Evaluation uses rubric-based scoring on a 0–10 scale, combining rule-based evaluation scripts with an LLM-based judge. A unanimous agreement strategy is applied for data quality — all four expert reviewers must approve a task before it is included.

Key Experimental Results

Main Results

Model Type Avg.
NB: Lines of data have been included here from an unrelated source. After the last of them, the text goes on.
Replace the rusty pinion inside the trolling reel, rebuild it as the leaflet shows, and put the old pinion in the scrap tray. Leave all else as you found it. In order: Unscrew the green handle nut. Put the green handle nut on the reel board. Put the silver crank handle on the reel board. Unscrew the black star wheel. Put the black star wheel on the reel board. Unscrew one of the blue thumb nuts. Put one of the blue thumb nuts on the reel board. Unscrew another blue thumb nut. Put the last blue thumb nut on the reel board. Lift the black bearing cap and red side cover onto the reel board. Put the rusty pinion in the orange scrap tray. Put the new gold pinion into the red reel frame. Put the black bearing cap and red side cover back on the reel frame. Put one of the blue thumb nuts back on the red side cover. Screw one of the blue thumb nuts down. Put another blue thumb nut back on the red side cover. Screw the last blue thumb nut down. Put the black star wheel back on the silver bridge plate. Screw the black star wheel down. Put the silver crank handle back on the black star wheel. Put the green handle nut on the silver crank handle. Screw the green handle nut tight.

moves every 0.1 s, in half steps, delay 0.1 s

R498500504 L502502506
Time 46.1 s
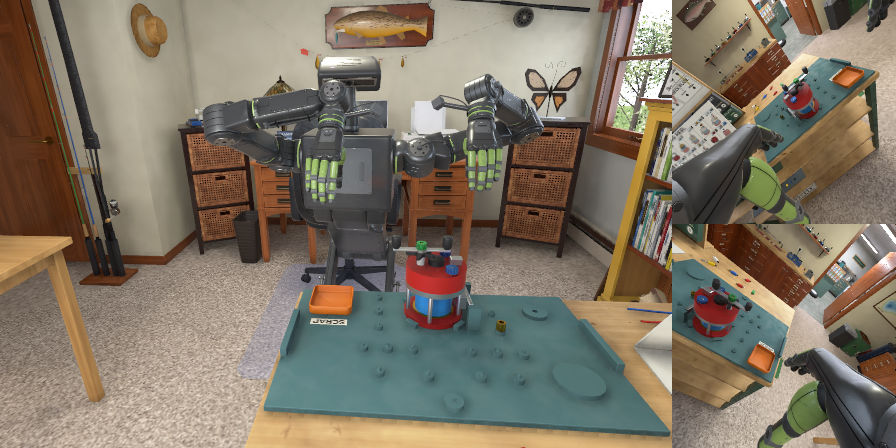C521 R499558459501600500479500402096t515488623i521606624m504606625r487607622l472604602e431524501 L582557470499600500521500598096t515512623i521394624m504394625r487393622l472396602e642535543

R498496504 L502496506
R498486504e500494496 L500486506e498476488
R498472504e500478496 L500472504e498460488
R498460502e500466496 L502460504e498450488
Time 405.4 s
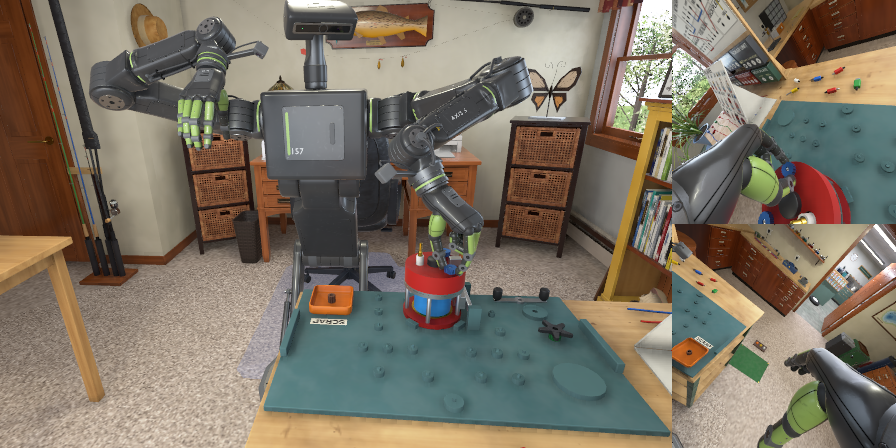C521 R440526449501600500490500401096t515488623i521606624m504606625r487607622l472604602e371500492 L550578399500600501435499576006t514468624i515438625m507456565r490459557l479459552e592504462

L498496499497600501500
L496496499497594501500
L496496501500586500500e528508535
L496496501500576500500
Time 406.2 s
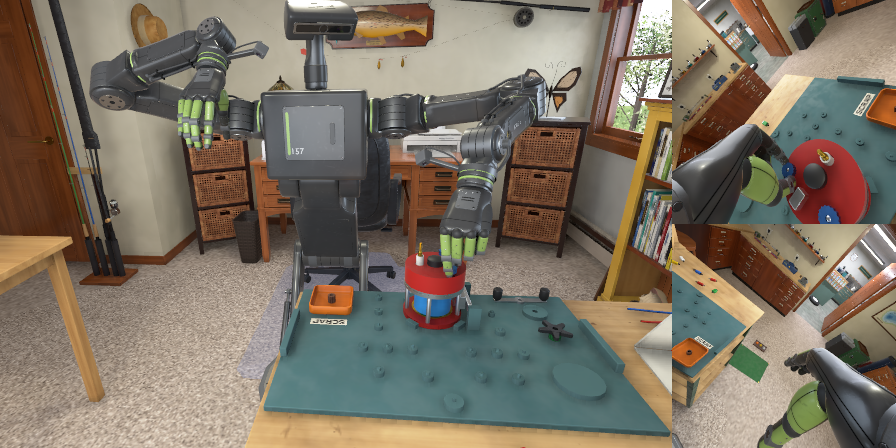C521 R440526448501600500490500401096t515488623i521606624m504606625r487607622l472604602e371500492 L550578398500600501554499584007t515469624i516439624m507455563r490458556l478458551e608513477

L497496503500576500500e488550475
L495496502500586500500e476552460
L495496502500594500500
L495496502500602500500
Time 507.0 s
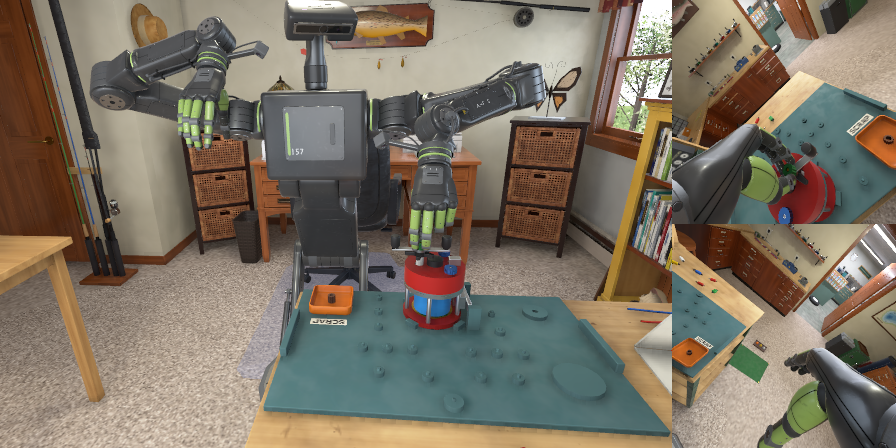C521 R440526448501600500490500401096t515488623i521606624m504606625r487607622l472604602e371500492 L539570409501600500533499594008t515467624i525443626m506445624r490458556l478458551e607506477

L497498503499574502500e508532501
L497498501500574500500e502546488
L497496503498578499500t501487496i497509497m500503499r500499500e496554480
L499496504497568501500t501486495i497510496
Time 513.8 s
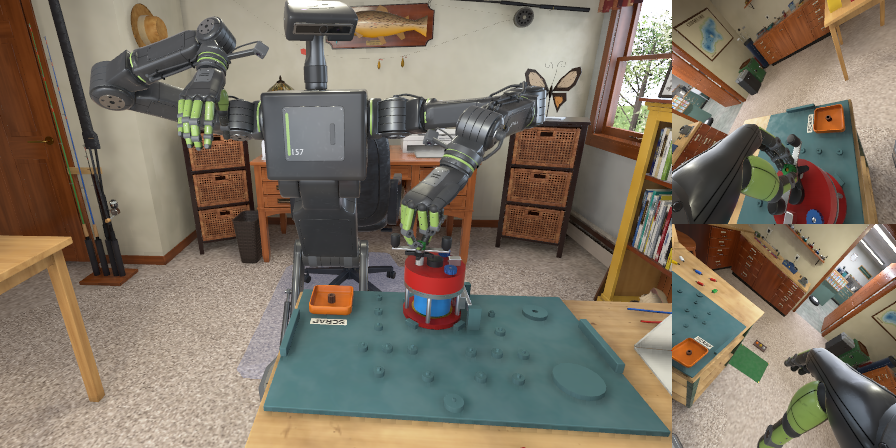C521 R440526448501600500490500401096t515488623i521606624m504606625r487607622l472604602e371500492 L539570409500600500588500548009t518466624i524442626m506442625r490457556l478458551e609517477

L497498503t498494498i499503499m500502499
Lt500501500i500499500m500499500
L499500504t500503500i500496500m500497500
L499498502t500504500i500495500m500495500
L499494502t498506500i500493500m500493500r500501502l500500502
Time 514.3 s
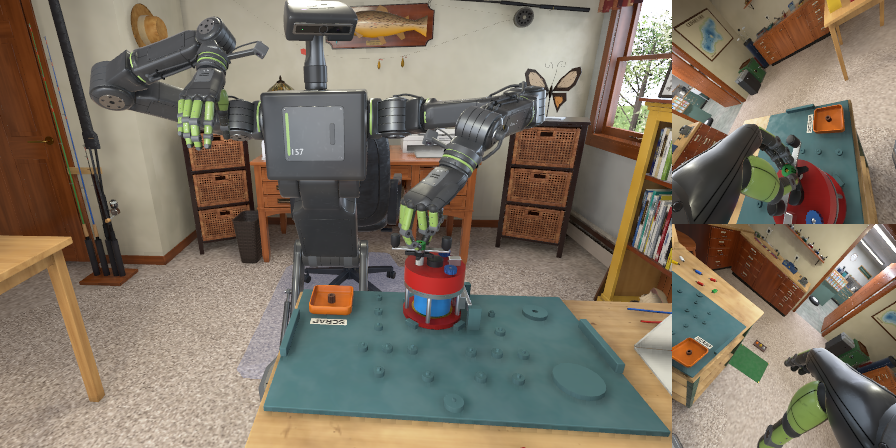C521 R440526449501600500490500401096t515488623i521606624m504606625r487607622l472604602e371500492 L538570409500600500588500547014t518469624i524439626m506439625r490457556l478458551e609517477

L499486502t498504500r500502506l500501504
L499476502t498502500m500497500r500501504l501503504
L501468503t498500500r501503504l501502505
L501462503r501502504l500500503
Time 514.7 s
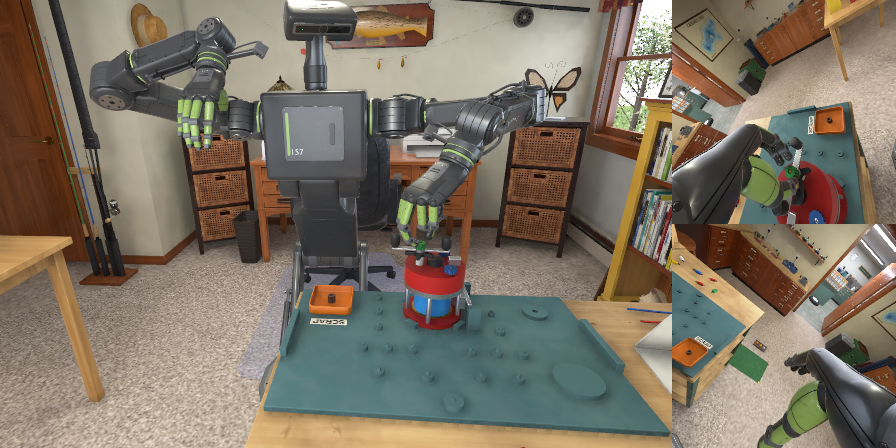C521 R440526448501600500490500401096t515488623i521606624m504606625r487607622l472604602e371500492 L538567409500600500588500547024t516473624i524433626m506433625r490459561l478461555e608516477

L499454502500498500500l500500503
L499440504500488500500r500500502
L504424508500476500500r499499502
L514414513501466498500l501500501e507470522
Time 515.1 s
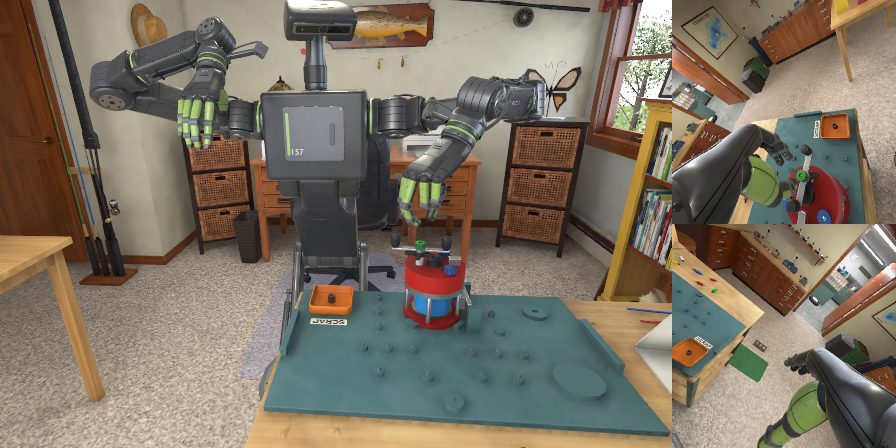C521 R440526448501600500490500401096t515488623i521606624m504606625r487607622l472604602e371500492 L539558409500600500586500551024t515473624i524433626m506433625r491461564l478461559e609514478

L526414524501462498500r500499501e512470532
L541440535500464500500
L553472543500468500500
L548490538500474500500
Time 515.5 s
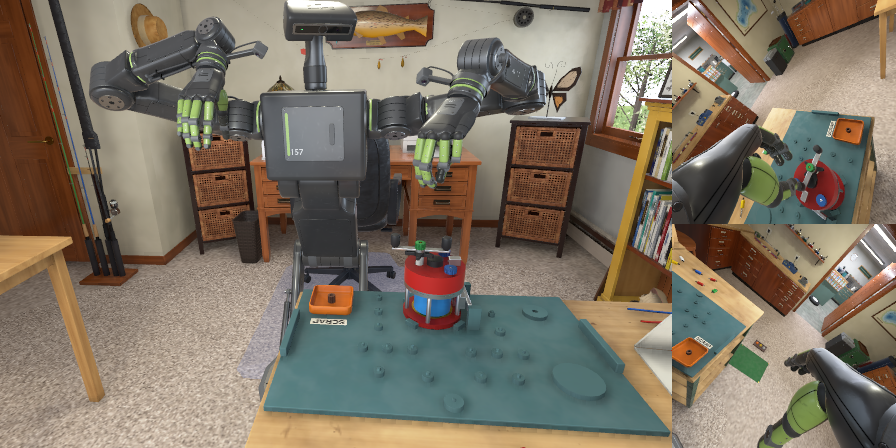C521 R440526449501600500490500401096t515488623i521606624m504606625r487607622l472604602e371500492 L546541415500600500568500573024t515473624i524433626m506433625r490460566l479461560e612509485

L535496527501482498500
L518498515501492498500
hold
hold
Score Highest Lowest
Closed-source 48.4% GPT-5.2 (56.5%) Grok-4.1-Fast (44.3%)
Open-source 32.1% GLM-4.6 (38.6%) Qwen-3-235B (27.0%)

Key Behavioral Differences

Model Characteristic Description
GPT-5.2 Strong feedback self-correction Most effective at incorporating user feedback
Grok-4.1-Fast High token efficiency Completes tasks with fewer tokens
Claude-4.5-Opus Preference for shell tools More frequent use of command-line operations
Gemini-3-Pro Preference for file management More frequent use of file and memory management tools

Key Findings

  • Closed-source models substantially outperform open-source models (48.4% vs. 32.1%), with a larger gap than observed on short-task benchmarks.
  • A pronounced "home advantage" effect is observed — models perform best within their native frameworks (e.g., Claude + Claude-Agent-SDK).
  • Even the strongest current model reaches only 56.5%, indicating that long-horizon real-world tasks remain a formidable challenge.
  • Distinct tool-use preferences across models suggest influences from architectural differences and training data.

Highlights & Insights

  • Task complexity far exceeds existing benchmarks — an average of 90 tool calls and 1M tokens represents a qualitative leap.
  • The combination of user simulation agent and Docker sandbox addresses the core challenge of automated evaluation for long-horizon tasks.
  • The "home advantage" finding has important implications for agent framework design — general-purpose frameworks may be outperformed by specialized ones.

Limitations & Future Work

  • 138 tasks may still be insufficient to comprehensively cover real-world scenarios.
  • The quality of the user simulation agent constitutes an upper bound on evaluation reliability.
  • The complexity of Docker sandbox configuration may hinder community adoption.
  • Future work could extend coverage to additional domains such as data analysis, design, and writing.
  • vs. SWE-bench: SWE-bench focuses on a single software engineering capability, whereas AgencyBench covers six capability dimensions.
  • vs. GAIA: GAIA averages only 10K tokens; AgencyBench operates at 100× the complexity.
  • vs. ToolLLM: ToolLLM targets tool-call correctness, while AgencyBench focuses on end-to-end task completion.

Rating

  • Novelty: ⭐⭐⭐⭐⭐ Substantially surpasses existing benchmarks in scale and real-world fidelity.
  • Experimental Thoroughness: ⭐⭐⭐⭐ Multi-model comparison, behavioral analysis, and framework-level evaluation.
  • Writing Quality: ⭐⭐⭐⭐ Clear structure with rich illustrative examples.
  • Value: ⭐⭐⭐⭐⭐ Sets a new standard for next-generation agent evaluation.